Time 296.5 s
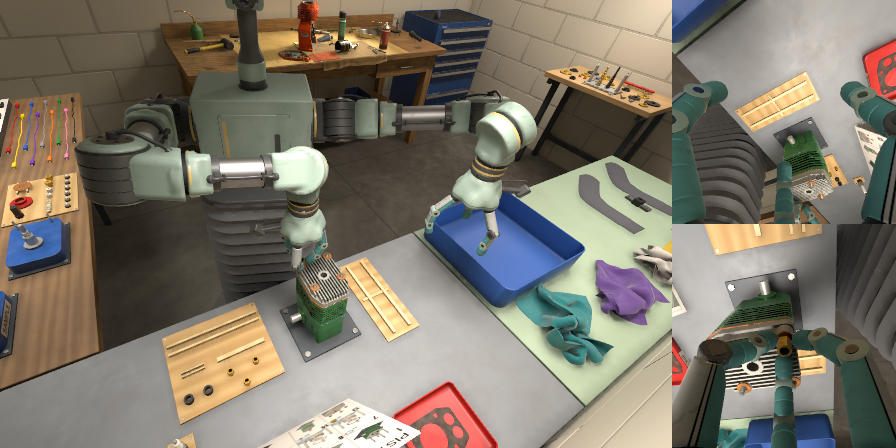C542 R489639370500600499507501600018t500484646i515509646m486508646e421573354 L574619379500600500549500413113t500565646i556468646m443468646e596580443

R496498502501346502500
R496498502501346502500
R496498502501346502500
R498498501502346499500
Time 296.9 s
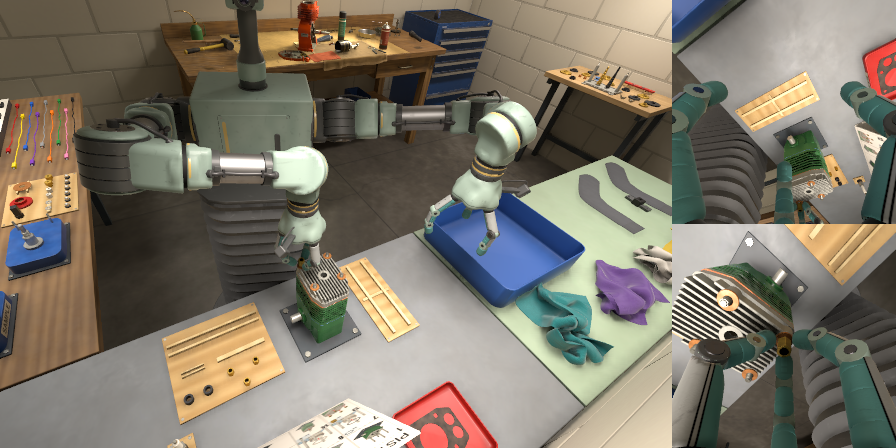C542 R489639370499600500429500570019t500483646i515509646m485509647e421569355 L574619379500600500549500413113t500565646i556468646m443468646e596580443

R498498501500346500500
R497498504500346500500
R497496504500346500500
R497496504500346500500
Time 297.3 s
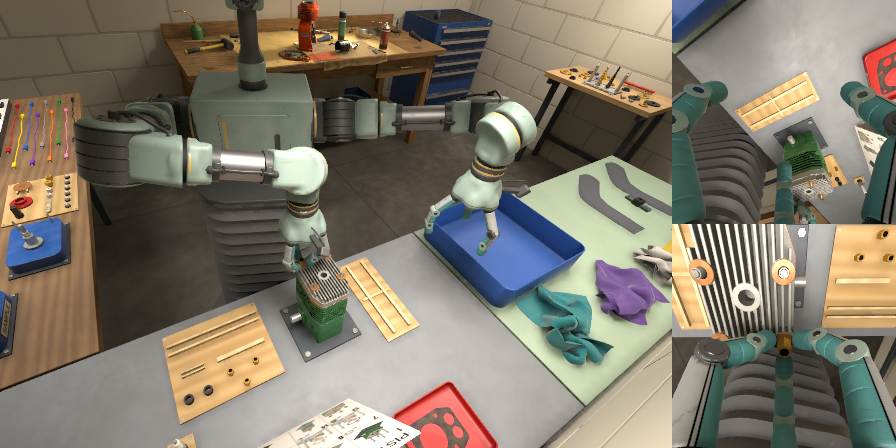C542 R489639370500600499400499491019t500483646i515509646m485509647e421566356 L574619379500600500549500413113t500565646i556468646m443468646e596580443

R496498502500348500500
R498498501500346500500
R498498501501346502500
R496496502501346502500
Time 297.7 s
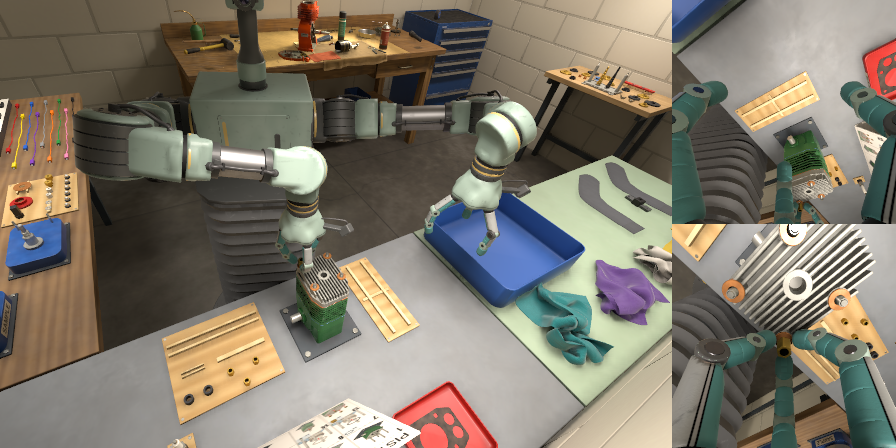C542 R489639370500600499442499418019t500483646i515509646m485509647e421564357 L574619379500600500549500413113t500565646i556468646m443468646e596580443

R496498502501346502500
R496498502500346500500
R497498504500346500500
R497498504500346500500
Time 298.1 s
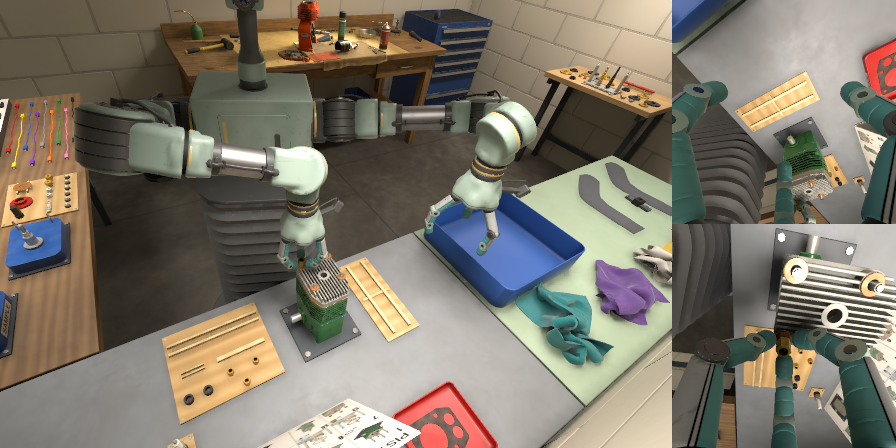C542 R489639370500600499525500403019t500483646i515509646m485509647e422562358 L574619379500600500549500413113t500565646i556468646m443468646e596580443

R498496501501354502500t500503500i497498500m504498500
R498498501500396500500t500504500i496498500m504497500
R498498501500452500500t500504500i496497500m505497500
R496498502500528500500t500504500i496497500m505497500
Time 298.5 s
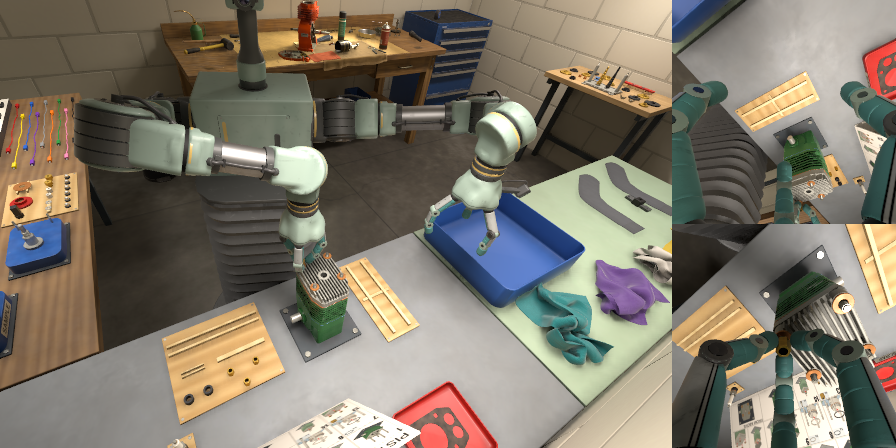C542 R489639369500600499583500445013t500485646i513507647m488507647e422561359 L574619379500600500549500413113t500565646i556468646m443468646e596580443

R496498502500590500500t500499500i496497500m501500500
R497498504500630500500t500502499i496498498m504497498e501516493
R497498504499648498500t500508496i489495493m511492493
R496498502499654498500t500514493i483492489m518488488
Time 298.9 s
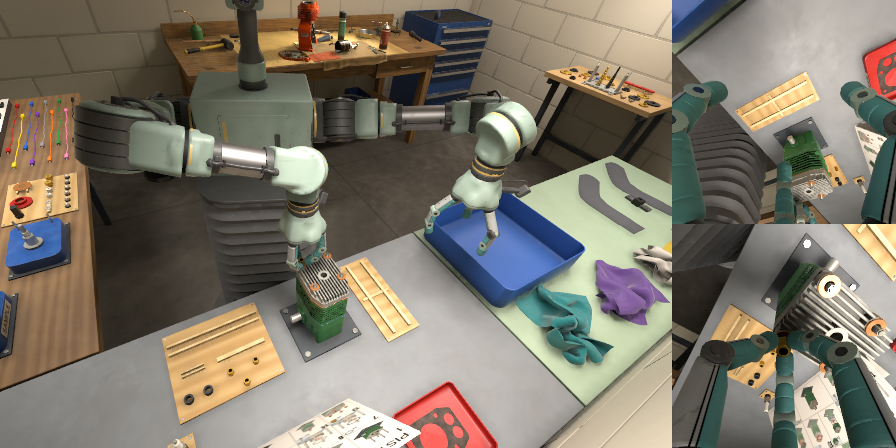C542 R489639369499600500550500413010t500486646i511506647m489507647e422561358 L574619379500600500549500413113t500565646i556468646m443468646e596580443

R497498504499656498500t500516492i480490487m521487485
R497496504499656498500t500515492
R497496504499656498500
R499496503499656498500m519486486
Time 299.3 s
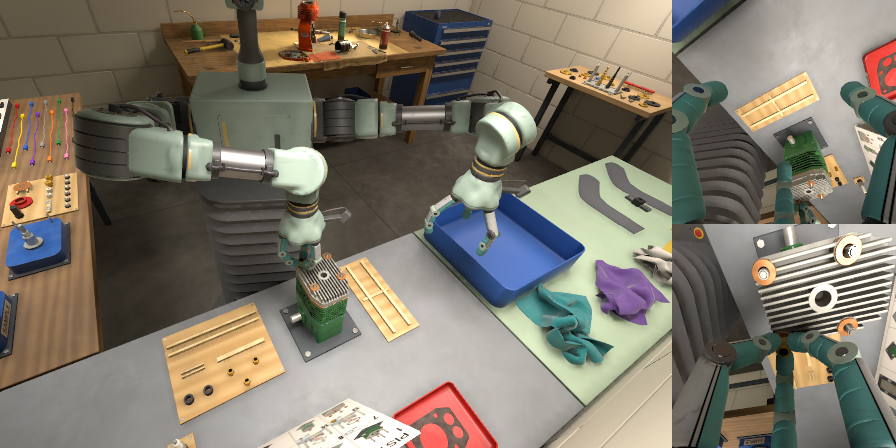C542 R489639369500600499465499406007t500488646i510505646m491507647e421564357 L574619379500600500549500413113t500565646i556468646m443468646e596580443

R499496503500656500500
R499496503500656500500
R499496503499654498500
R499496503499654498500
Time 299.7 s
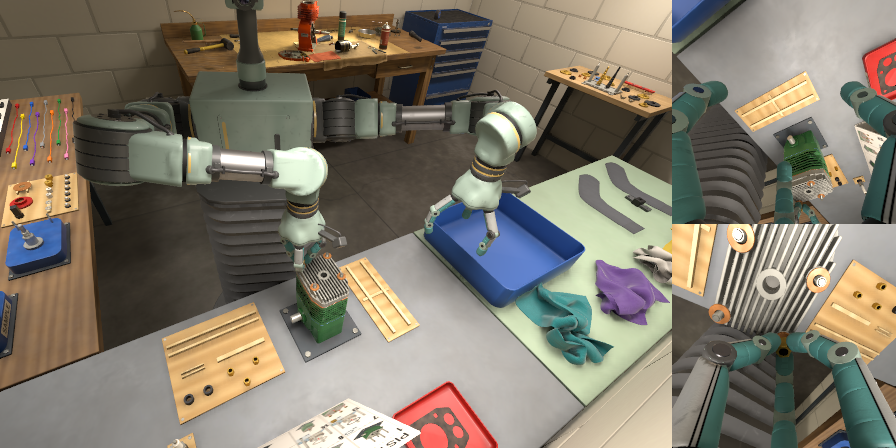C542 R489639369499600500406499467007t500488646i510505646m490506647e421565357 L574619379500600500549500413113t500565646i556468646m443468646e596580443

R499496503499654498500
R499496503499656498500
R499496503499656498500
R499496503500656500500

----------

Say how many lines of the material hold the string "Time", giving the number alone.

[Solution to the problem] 9